Le pays a pris du retard dans l’éducation et de la santé
Aux portes de Casablanca, sans infrastructures ni transports, des cités bâties à la hâte rappellent les choix de la France au cours des années 1950-1960, dont ses banlieues ne se sont jamais remises. On ne résorbe pas ici la pauvreté : on la déplace, loin des centres-villes et des visiteurs étrangers.
« Le Maroc, c’est simple : il n’y a rien à faire, la galère est partout, même pour retirer le moindre papier administratif… On te traite comme un insecte », soupire Mme Samira, 30 ans, enseignante dans un collège public de la ville.
Son expérience personnelle illustre le retard du pays dans l’un des domaines pris en compte par le PNUD pour son classement : l’éducation.
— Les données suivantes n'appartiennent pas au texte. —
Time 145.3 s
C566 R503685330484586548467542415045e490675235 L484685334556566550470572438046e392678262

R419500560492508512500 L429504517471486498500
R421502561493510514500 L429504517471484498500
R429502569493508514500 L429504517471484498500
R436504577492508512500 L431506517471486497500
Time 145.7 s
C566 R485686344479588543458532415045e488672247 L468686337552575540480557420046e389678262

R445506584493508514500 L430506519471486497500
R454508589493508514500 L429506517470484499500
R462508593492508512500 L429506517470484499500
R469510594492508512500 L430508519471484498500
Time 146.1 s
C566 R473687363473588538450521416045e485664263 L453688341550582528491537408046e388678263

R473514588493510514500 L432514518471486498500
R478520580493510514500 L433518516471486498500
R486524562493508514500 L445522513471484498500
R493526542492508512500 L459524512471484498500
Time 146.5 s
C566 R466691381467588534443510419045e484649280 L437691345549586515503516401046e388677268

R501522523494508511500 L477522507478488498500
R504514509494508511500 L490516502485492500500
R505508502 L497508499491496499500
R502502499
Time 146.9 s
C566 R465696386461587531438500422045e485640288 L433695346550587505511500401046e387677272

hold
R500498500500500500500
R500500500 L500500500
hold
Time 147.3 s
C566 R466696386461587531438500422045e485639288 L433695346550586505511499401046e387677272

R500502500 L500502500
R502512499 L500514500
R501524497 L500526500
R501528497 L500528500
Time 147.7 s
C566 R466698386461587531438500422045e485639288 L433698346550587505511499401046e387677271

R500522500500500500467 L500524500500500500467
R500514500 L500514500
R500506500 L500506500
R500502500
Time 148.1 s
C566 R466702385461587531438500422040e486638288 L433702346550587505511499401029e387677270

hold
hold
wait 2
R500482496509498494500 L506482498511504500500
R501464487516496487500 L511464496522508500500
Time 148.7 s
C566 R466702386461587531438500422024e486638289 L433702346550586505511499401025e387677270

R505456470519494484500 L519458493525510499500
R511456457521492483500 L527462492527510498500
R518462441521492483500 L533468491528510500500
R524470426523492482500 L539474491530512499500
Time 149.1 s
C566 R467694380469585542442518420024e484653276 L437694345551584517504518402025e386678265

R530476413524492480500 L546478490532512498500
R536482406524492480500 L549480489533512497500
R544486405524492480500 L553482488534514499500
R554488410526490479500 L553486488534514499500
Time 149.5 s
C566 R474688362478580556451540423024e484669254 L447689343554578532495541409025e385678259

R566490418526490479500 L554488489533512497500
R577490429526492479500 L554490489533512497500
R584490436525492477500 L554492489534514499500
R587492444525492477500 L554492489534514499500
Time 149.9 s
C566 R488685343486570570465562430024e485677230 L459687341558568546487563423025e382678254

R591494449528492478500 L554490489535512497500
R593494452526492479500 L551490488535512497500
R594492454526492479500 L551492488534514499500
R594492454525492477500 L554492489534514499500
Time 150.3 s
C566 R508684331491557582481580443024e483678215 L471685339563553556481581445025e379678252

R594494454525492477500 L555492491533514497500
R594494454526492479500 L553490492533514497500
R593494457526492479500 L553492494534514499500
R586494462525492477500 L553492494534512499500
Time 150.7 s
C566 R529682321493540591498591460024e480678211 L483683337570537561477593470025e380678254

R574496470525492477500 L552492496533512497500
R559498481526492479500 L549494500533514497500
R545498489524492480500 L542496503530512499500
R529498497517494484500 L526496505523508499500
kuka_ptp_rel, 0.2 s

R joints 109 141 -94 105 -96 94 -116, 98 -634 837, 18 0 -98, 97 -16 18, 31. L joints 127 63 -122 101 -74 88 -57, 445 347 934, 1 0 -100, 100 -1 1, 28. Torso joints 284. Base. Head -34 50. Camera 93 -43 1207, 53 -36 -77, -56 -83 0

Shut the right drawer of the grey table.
Deuxième critère, lui aussi pris en compte dans le classement de l’IDH : la santé. « Au Maroc, c’est simple : c’est tout un système de santé qu’il faudrait créer », déplore Othmane Boumaalif.
À 38 ans, ce médecin généraliste appartient à la génération des militants du mouvement dit « du 20-Février », apparu en 2011 dans le sillage des révoltes populaires en Tunisie et en Égypte. Il préside Anfass (« souffles » en arabe) démocratique, une association qui produit régulièrement des notes sur l’économie et la société.
« Le problème est structurel : nous n’avons pas de première ligne, le médecin traitant qui ausculte puis oriente le patient selon sa pathologie.
Au Maroc, le patient va soit chez le médecin, s’il obtient un rendez-vous avant six mois, soit au centre hospitalier universitaire [CHU], quand il existe, soit au dispensaire… C’est le chaos total, et les gens ont souvent recours à l’automédication. » Que pense-t-il des établissements flambant neufs construits en partenariat avec les États du Golfe ?
« On bâtit une poignée d’hôpitaux-vitrines, très bien équipés. Mais personne ne peut se les payer ! À côté, le Maroc demeure un gigantesque désert médical, d’autant que beaucoup de nos praticiens émigrent en Allemagne, où leur diplôme est désormais reconnu. »
Climat délétère et répression contre le « hirak »
« Parler de nouveau développement sans réforme du mode de gouvernement est une perte de temps, juge Othmane Boumaalif.
« Nous devons aller vers un nouveau pacte social, une monarchie parlementaire. L’affaire de la gouvernance, c’est l’affaire du peuple marocain. Le palais demeure sourd à ce discours.
Depuis le début des manifestations, en 2017, plusieurs centaines de manifestants ont été condamnés, pour certains à vingt ans de prison ferme.
Fin 2019, cinquante-cinq étaient toujours détenus. Début février, plusieurs d’entre eux entamaient une grève de la faim pour protester contre leurs conditions de détention.
« Et pourquoi ? Pour avoir demandé de l’eau, de l’électricité, des services publics, sans violence ! », soupire Mme Amina Khalid, coordinatrice de l’aide aux familles des prisonniers du hirak. « Cela me rappelle les années Hassan II. La répression est de nouveau une politique d’État au Maroc », regrette cette fille de militants de l’Union socialiste des forces populaires (USFP). Signe d’une impatience grandissante au sein de la population, des milliers de personnes ont défilé le 23 février dans les rues de Casablanca pour dénoncer la baisse du pouvoir d’achat, l’ampleur de la corruption et la dégradation des droits humains.
« Le Marocain a été tellement touché qu’il ne croit plus en rien, soupire Mme Khalid. On n’a tout simplement plus d’espoir ; on attend.